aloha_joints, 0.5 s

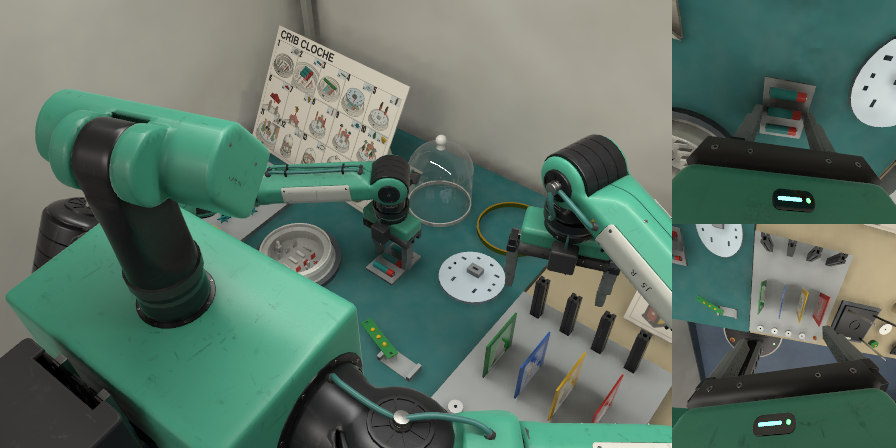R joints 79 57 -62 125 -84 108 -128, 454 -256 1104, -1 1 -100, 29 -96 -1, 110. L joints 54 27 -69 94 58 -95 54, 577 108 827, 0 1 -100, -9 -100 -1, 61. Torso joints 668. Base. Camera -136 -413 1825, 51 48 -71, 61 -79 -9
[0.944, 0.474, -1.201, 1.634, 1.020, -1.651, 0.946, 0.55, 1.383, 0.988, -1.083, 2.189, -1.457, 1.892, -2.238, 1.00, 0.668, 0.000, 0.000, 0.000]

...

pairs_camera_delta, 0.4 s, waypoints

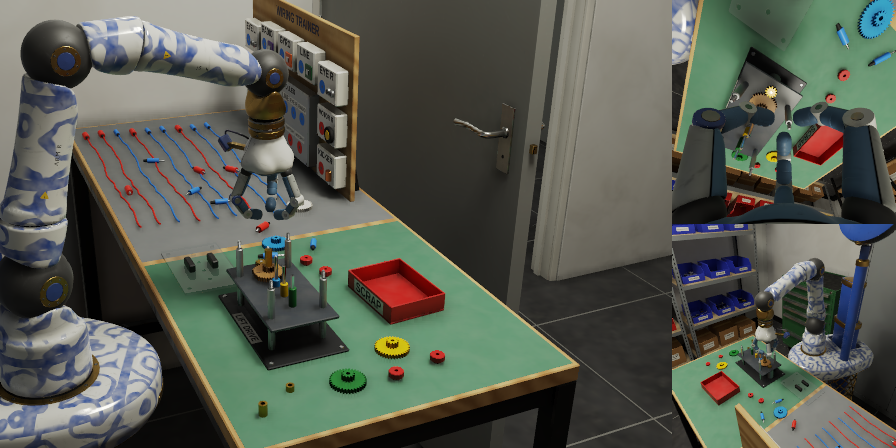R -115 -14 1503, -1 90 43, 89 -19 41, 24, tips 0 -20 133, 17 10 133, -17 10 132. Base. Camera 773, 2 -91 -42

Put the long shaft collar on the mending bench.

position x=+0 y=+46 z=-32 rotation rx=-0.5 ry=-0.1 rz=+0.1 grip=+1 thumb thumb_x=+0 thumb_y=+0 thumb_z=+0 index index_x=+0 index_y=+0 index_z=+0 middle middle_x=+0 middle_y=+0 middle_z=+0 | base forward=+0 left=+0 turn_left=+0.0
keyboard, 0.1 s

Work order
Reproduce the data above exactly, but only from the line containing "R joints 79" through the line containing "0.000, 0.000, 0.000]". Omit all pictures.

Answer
R joints 79 57 -62 125 -84 108 -128, 454 -256 1104, -1 1 -100, 29 -96 -1, 110. L joints 54 27 -69 94 58 -95 54, 577 108 827, 0 1 -100, -9 -100 -1, 61. Torso joints 668. Base. Camera -136 -413 1825, 51 48 -71, 61 -79 -9
[0.944, 0.474, -1.201, 1.634, 1.020, -1.651, 0.946, 0.55, 1.383, 0.988, -1.083, 2.189, -1.457, 1.892, -2.238, 1.00, 0.668, 0.000, 0.000, 0.000]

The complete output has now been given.